Furthermore, their aura is powerfully aesthetic: achieved through the artistry in which each image has been fabricated, composed and shot; and felt in the feeling for beauty that flows throughout the series, articulating a heady sensuality that is startlingly at odds with the archival plunder depicted. Far from being presented with scientific objectivity, each object has been given star treatment, poised against backdrops chosen to enhance their visual qualities to form still lives of individual beauty and collective aesthetic cohesion.
The inherently Duchampian nature of Amuat & Meyer’s undertaking — the appropriation of objects and their transformation into artworks through photography — is underscored by the backdrops that create mise-en-scènes around each archival model. The antithesis of a neutral background, these have been composed of coloured papers the artists have collected over decades — some hung onto since their school years, others scavenged from bric-a-brac stores, each with its own unknowable back story and retro quality. They envelope their subjects in intoxicating hues of sherbet and flesh tones, cobalts, viridians and clarets, enhancing their model’s charisma. In some, the colour palettes are further complimented through graphic patterns that echo the objects’ own lines and contours.
What rules the artists set out for themselves are made to be broken. Many of the photographs are shot in analogue, deliberately going against the tide of technological advancement. Yet others — the Unmögliche Figur (Impossible Figure) works — are collaged.
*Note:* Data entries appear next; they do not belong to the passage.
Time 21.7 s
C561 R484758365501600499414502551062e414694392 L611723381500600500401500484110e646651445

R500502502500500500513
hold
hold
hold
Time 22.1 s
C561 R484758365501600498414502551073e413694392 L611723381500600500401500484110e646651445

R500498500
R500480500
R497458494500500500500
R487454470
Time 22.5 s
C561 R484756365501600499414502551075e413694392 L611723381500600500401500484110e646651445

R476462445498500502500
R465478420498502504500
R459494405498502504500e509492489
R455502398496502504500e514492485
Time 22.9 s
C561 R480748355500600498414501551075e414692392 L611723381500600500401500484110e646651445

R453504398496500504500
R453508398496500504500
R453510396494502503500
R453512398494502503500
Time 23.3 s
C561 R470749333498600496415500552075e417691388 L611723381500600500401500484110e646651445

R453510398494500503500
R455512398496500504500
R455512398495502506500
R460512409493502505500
And others still are handmade and photoshopped, such as the Verlorene Sammlung images that document the documentation of lost objects, the entries physically cut out then underlaid with black paper out so that what is missing takes on visual form. The latter too possess a graphic power and temporal sensibility in the bright binary opposition of digitally realised black and white.
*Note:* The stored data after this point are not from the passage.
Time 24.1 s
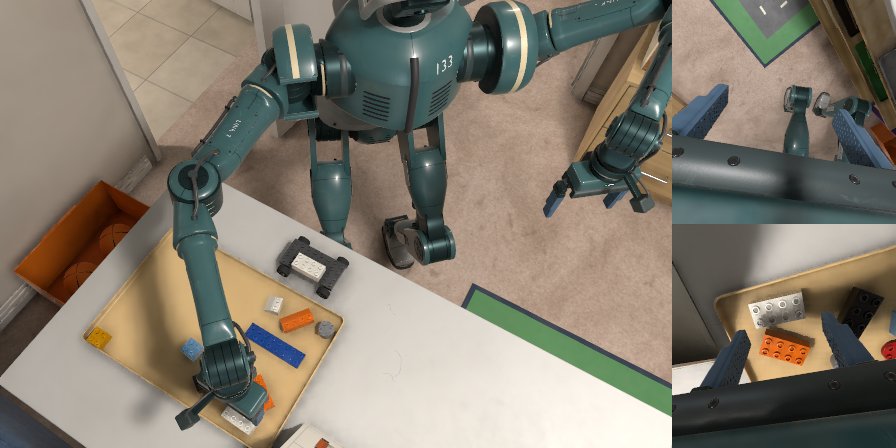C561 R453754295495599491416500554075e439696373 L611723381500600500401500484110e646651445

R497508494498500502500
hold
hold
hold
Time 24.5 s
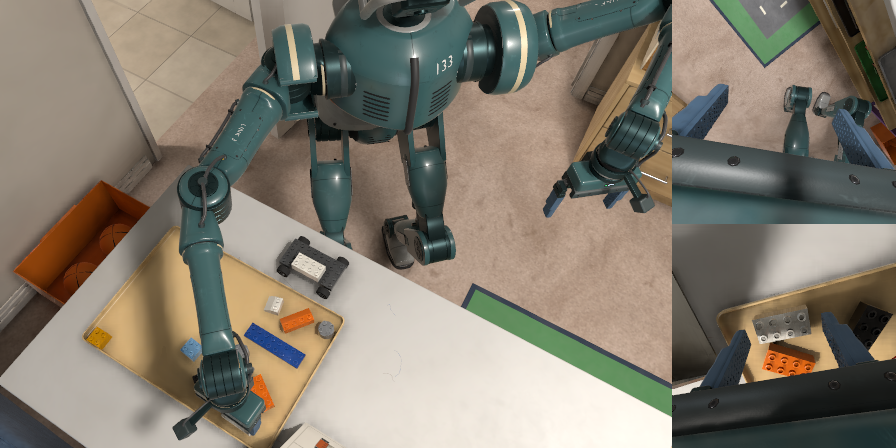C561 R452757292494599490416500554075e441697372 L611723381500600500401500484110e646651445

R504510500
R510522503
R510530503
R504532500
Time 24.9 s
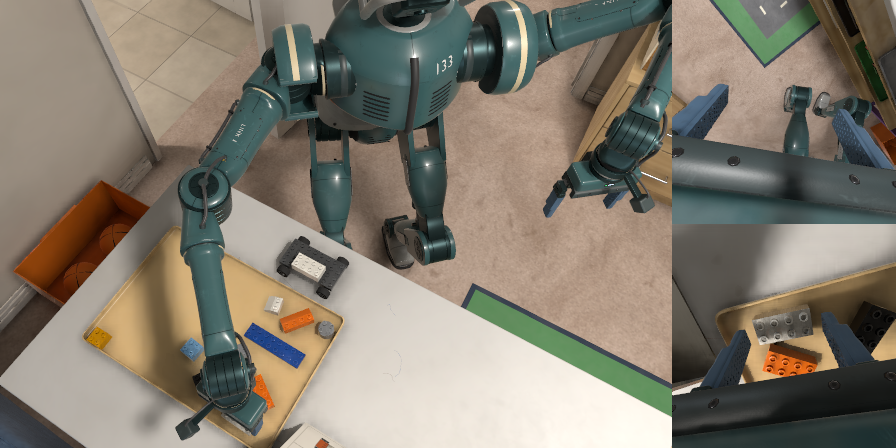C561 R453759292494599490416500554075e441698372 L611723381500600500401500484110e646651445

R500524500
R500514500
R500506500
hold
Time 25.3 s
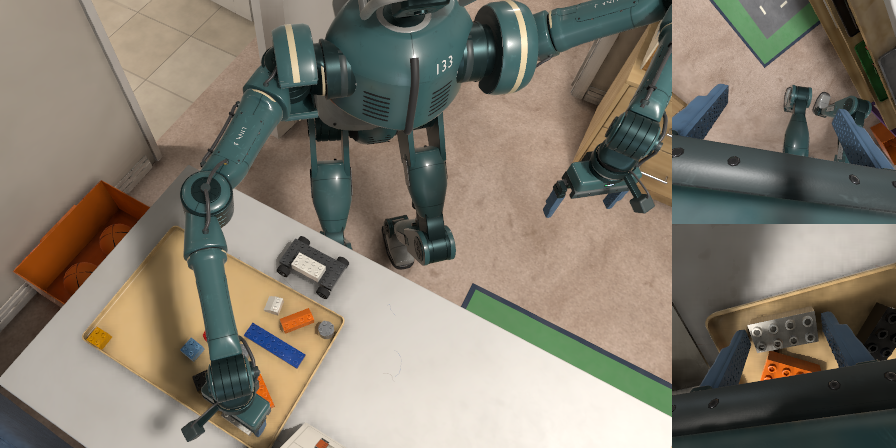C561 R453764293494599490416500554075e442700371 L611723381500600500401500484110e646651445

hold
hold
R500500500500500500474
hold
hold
Throughout, the works’ individual auras — the mystery and majesty imbued in each of Amuat & Meyer’s salvaged objects — is accompanied by playfulness. In their colours and patterns, the mash up of antiquity and consumerism, the anomalies of title and technique, the variously impossible or lost forms and, above all, in the sheer gorgeousness with which these dug-out and dusted-down teaching models have been represented, the artworks play among the ruins of vanishing eras.